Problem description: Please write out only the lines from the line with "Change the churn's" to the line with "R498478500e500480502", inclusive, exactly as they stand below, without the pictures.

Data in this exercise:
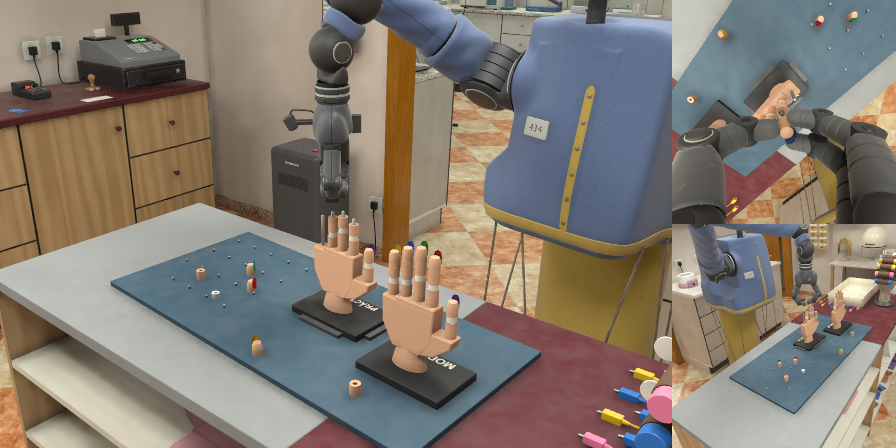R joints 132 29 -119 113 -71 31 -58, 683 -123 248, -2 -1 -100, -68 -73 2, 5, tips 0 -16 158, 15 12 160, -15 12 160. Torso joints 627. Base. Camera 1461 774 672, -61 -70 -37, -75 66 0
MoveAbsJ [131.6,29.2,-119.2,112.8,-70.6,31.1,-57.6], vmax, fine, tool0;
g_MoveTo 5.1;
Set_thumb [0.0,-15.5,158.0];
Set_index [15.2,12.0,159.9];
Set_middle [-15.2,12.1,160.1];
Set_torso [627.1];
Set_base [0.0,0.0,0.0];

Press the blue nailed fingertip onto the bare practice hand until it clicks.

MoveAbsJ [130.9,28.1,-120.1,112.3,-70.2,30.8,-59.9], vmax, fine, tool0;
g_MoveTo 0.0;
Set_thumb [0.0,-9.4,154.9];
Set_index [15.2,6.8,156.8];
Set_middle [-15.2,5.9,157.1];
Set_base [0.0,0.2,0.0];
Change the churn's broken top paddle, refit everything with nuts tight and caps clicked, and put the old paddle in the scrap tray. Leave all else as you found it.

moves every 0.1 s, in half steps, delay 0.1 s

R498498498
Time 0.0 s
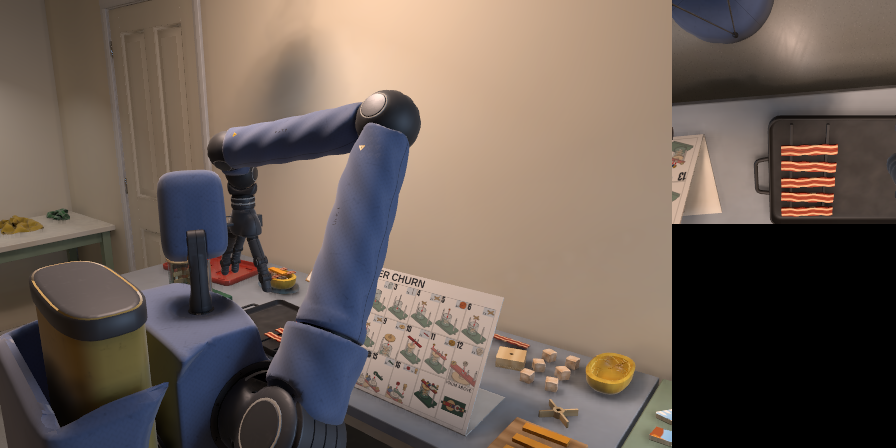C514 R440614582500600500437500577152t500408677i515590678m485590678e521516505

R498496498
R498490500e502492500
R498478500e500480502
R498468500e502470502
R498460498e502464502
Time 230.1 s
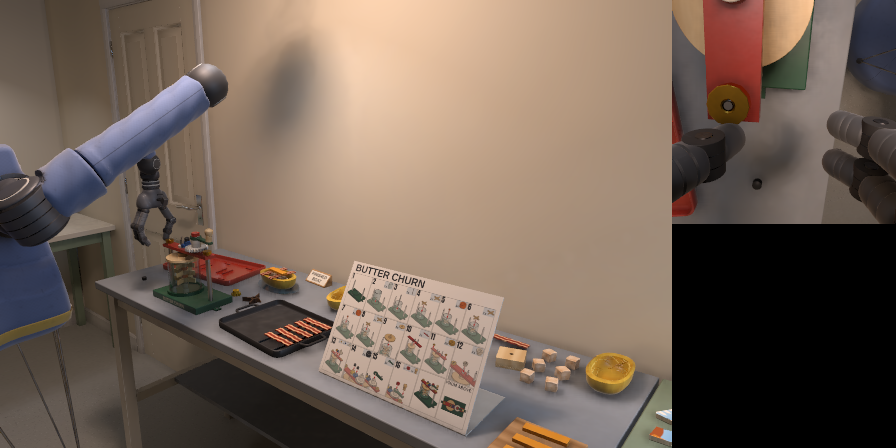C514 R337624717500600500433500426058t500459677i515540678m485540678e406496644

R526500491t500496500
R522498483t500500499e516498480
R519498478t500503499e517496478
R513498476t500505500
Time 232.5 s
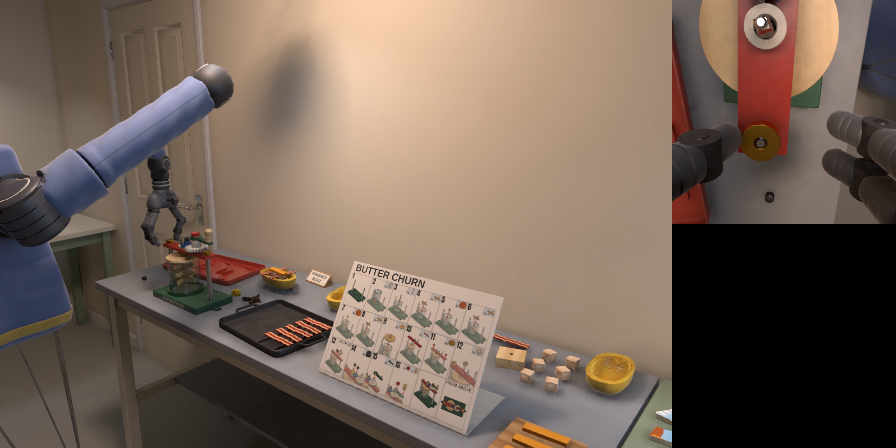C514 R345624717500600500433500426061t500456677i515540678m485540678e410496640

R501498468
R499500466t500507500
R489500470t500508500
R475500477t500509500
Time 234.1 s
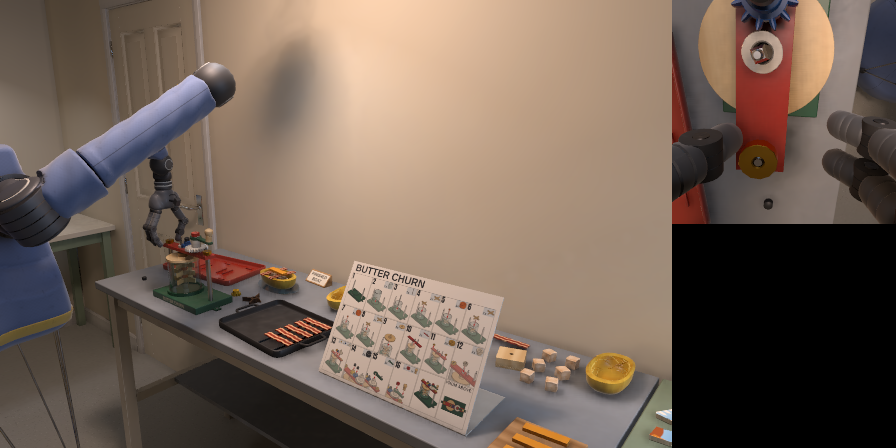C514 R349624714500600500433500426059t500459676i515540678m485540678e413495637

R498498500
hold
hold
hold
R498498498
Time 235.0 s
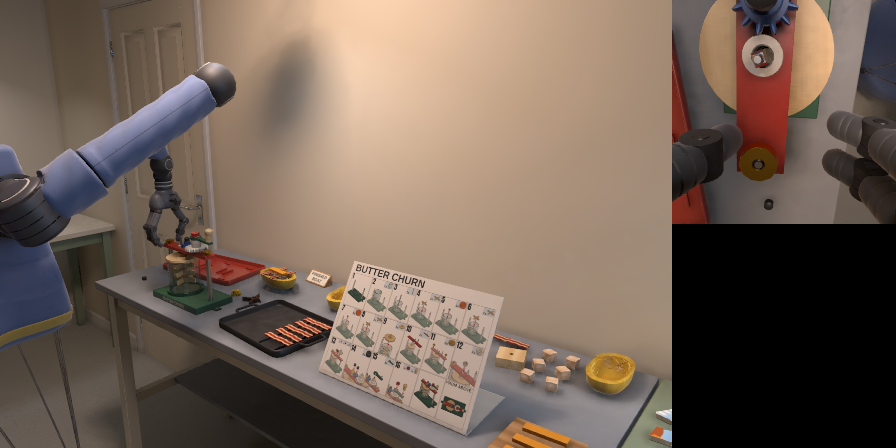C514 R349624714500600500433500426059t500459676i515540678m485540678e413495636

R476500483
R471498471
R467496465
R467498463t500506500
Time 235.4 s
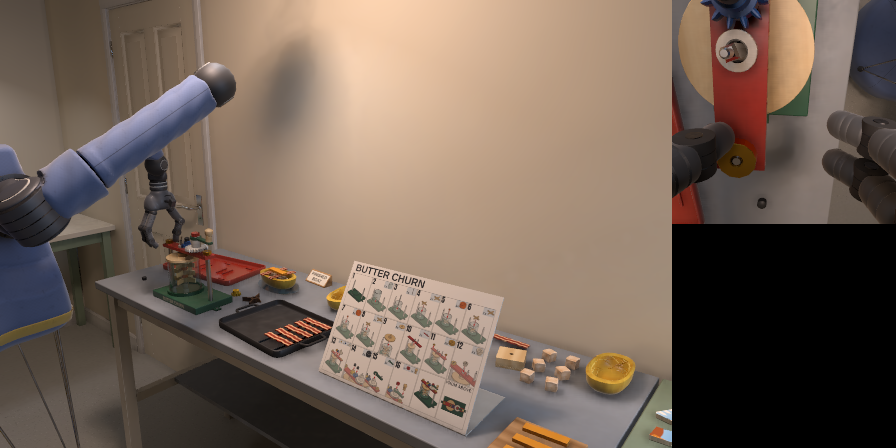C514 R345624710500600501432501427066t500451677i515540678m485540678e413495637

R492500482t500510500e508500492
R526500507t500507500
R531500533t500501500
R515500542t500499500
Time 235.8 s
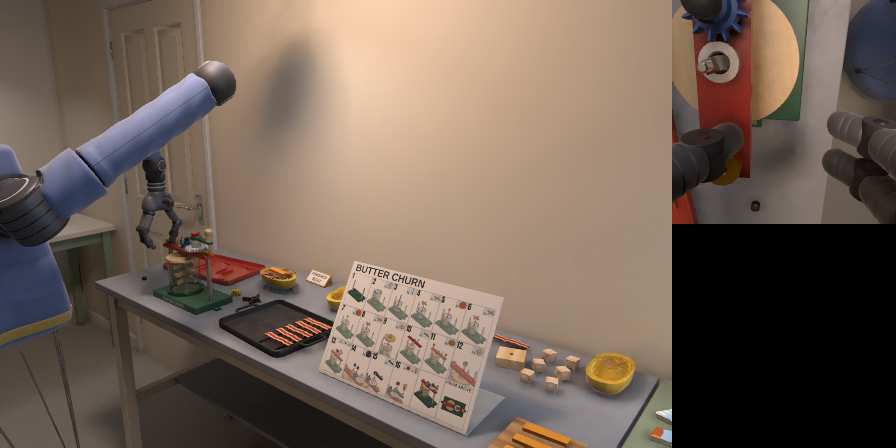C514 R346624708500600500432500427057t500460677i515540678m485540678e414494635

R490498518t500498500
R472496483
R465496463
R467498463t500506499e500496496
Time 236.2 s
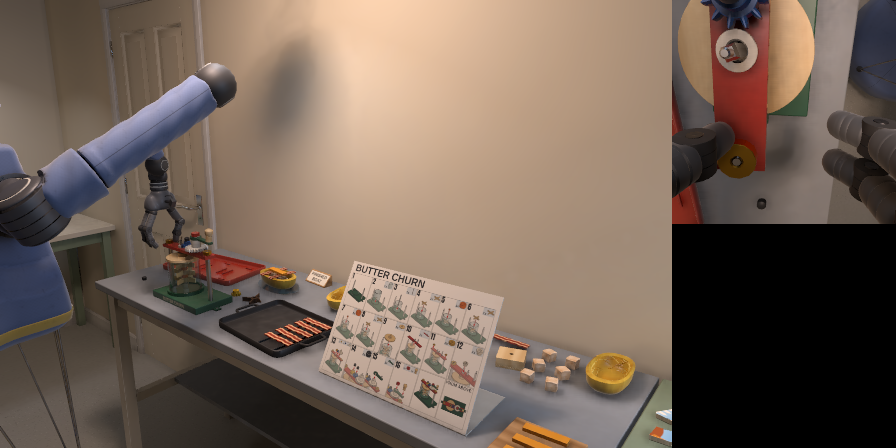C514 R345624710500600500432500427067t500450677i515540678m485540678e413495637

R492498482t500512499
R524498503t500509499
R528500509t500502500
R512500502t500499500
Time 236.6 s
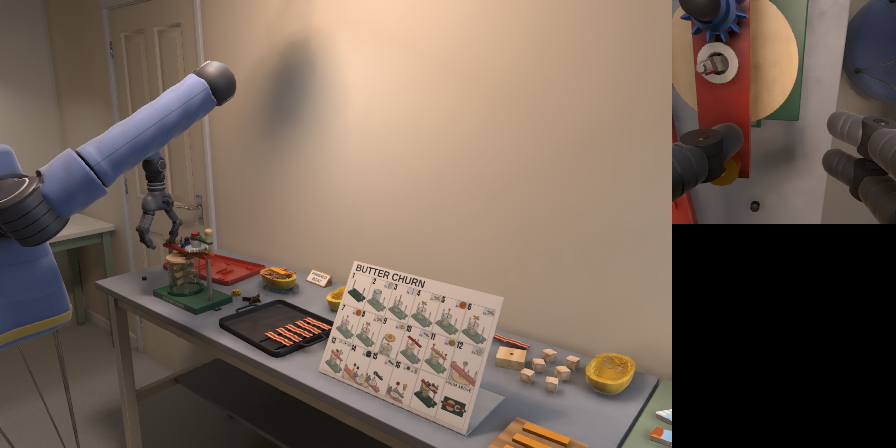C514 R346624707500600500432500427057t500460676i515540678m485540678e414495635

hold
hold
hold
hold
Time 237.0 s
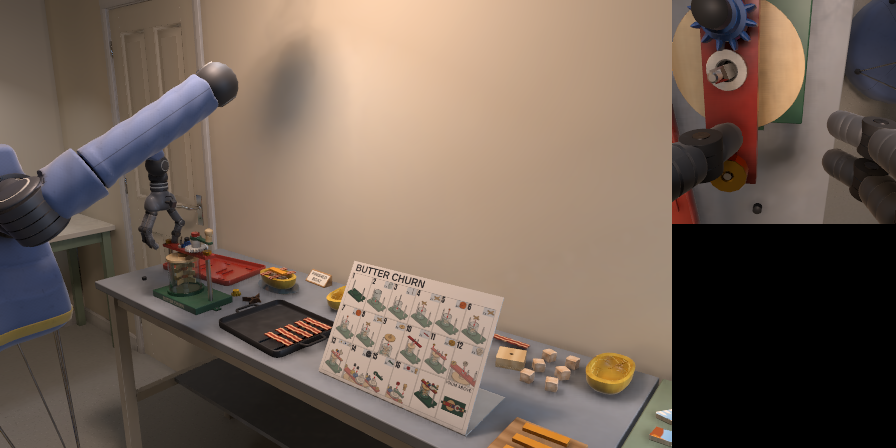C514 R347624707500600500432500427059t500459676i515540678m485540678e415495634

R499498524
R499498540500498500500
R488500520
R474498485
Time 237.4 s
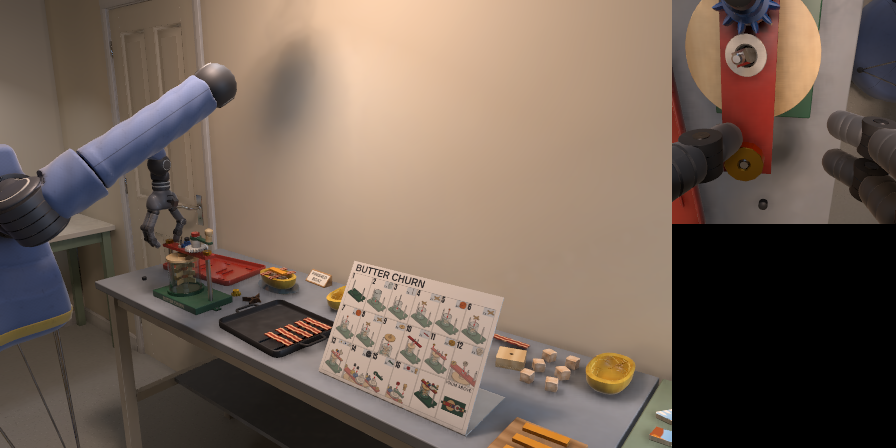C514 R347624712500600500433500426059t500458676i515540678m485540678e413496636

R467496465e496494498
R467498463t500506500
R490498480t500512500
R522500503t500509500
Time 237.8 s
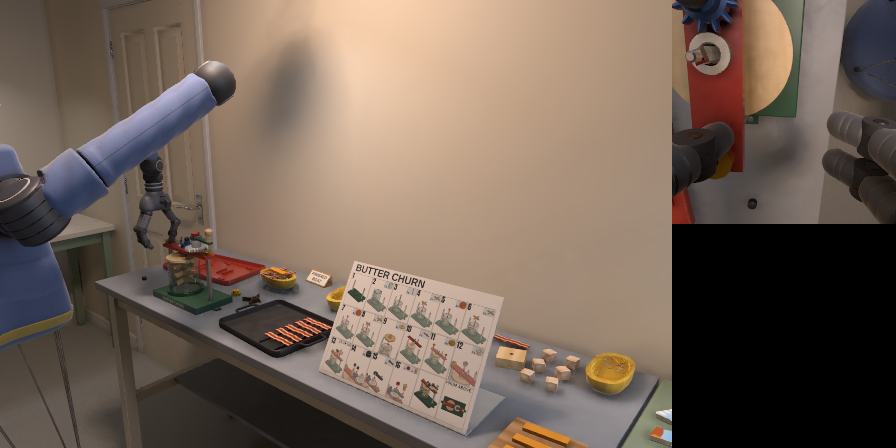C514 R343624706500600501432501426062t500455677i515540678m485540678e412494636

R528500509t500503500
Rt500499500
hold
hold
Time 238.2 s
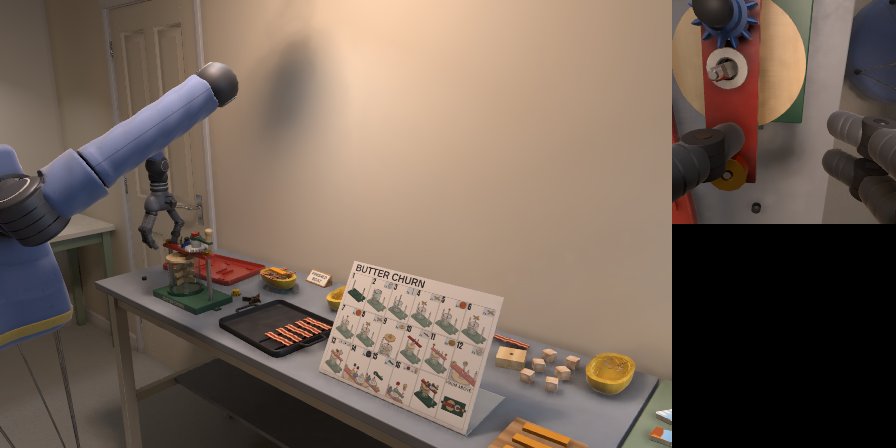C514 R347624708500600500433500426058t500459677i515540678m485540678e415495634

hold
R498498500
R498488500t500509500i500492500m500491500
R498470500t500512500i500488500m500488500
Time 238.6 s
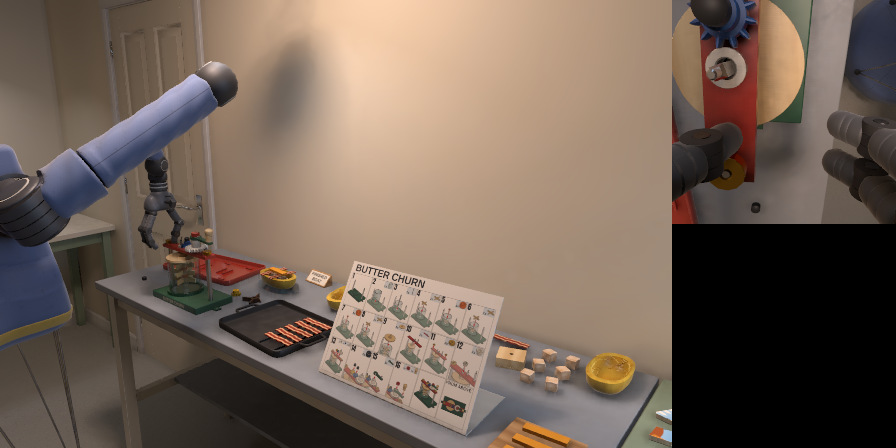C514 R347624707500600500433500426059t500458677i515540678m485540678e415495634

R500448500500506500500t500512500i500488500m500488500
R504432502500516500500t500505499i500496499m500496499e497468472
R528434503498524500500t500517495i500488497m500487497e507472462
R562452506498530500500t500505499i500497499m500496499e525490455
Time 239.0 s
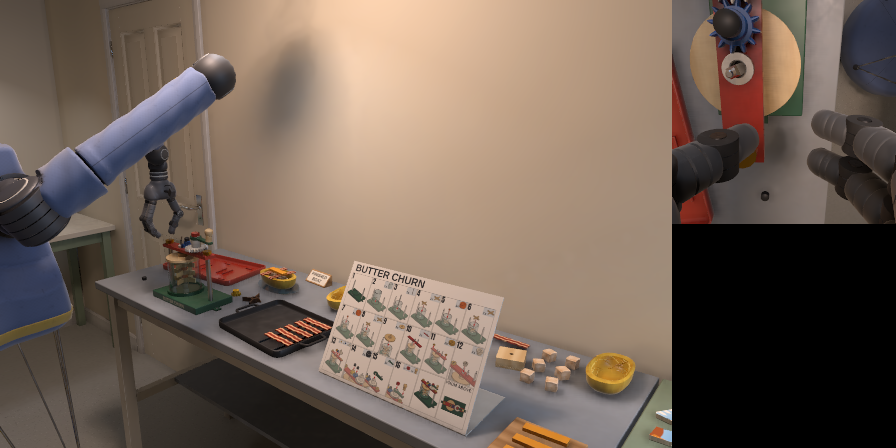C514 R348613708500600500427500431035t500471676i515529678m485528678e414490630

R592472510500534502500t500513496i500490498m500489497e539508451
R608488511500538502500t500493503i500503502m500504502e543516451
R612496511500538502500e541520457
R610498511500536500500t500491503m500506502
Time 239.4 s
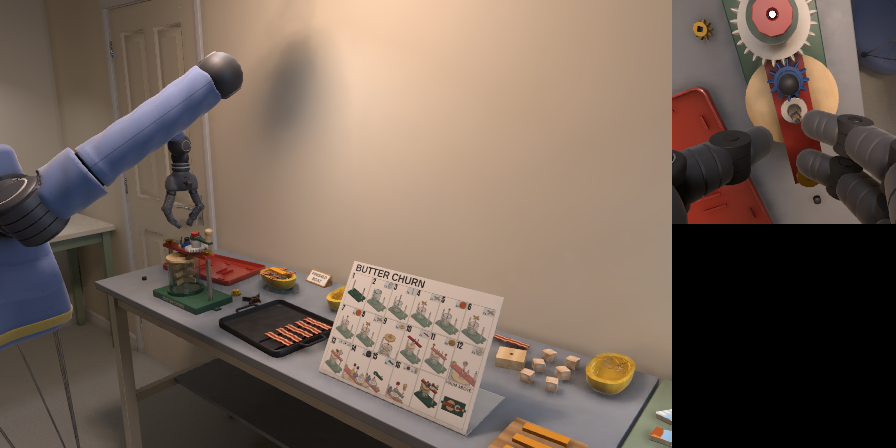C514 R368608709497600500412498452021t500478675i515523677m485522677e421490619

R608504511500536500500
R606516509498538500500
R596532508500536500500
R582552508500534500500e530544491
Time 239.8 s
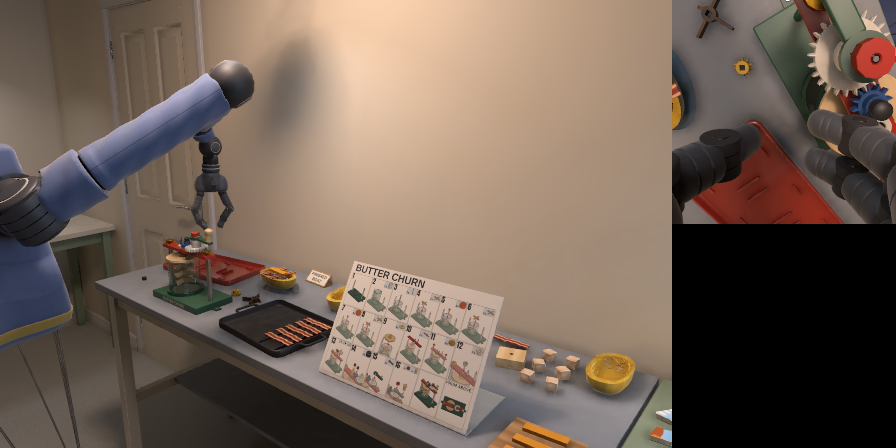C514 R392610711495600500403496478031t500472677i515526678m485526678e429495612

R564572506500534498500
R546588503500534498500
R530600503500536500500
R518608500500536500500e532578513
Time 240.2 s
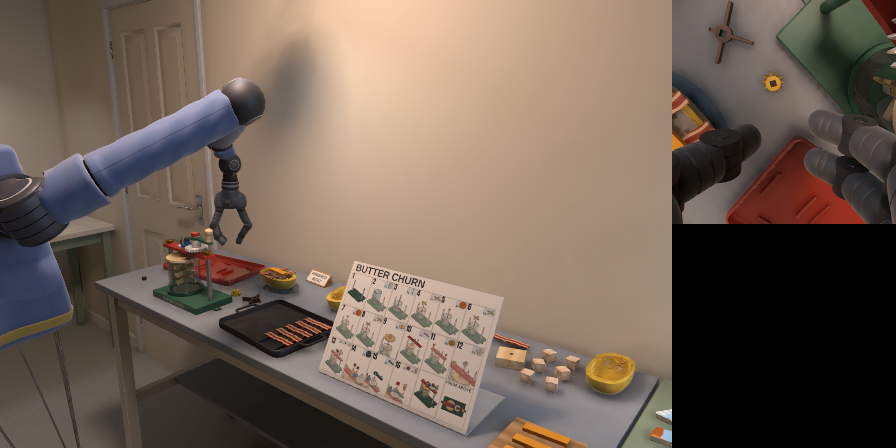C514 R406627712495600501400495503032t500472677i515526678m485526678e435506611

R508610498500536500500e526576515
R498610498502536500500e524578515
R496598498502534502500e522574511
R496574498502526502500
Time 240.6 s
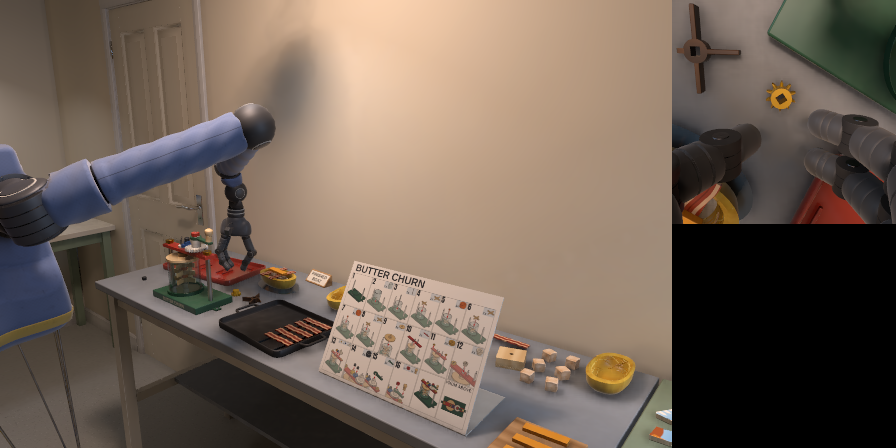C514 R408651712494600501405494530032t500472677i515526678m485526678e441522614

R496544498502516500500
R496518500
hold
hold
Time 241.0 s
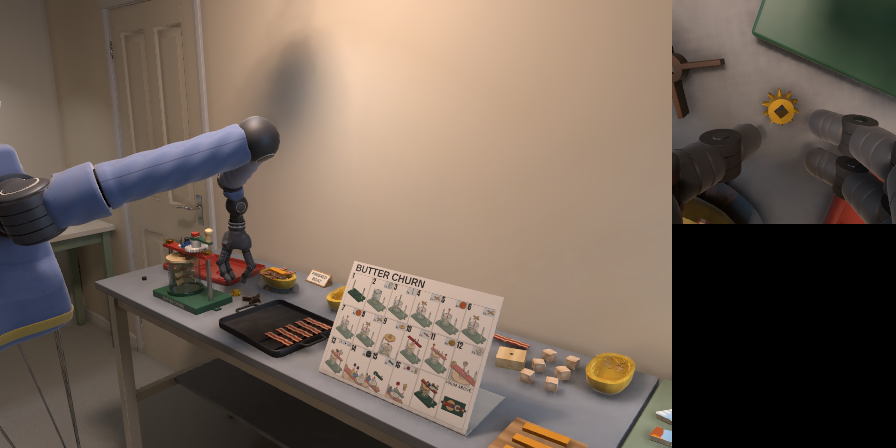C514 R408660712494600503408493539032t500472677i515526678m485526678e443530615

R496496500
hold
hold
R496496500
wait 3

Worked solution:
Change the churn's broken top paddle, refit everything with nuts tight and caps clicked, and put the old paddle in the scrap tray. Leave all else as you found it.

moves every 0.1 s, in half steps, delay 0.1 s

R498498498
Time 0.0 s
C514 R440614582500600500437500577152t500408677i515590678m485590678e521516505

R498496498
R498490500e502492500
R498478500e500480502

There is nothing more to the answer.